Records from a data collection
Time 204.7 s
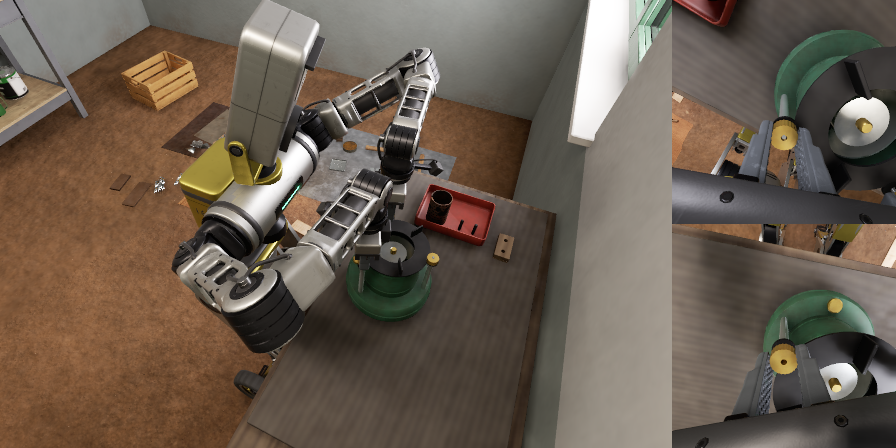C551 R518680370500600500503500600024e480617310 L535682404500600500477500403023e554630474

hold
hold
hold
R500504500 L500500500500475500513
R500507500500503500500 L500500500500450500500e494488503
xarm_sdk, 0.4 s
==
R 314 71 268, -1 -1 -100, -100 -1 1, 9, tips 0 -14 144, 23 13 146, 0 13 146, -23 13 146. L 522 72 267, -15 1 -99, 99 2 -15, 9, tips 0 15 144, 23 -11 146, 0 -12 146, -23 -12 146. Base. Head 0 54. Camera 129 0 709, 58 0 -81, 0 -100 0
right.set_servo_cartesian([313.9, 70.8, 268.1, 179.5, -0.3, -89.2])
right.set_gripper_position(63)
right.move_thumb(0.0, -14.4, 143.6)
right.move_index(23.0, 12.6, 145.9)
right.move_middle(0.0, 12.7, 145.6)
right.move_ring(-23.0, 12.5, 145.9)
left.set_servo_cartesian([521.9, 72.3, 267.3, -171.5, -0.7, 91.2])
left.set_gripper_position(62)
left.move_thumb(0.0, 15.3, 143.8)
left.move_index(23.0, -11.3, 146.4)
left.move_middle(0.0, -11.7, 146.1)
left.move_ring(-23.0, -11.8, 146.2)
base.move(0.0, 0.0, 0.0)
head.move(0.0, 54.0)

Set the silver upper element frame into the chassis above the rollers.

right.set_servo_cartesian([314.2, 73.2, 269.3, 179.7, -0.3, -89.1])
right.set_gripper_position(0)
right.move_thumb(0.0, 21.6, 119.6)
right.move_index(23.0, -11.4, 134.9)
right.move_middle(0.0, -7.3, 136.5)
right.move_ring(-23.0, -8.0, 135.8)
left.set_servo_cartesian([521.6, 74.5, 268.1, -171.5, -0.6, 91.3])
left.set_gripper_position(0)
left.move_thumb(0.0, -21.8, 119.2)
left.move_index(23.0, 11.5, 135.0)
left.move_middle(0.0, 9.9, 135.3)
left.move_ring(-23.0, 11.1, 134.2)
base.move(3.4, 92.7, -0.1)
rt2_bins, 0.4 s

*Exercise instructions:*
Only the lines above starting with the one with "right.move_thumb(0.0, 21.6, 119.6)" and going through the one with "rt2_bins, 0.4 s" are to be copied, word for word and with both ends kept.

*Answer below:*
right.move_thumb(0.0, 21.6, 119.6)
right.move_index(23.0, -11.4, 134.9)
right.move_middle(0.0, -7.3, 136.5)
right.move_ring(-23.0, -8.0, 135.8)
left.set_servo_cartesian([521.6, 74.5, 268.1, -171.5, -0.6, 91.3])
left.set_gripper_position(0)
left.move_thumb(0.0, -21.8, 119.2)
left.move_index(23.0, 11.5, 135.0)
left.move_middle(0.0, 9.9, 135.3)
left.move_ring(-23.0, 11.1, 134.2)
base.move(3.4, 92.7, -0.1)
rt2_bins, 0.4 s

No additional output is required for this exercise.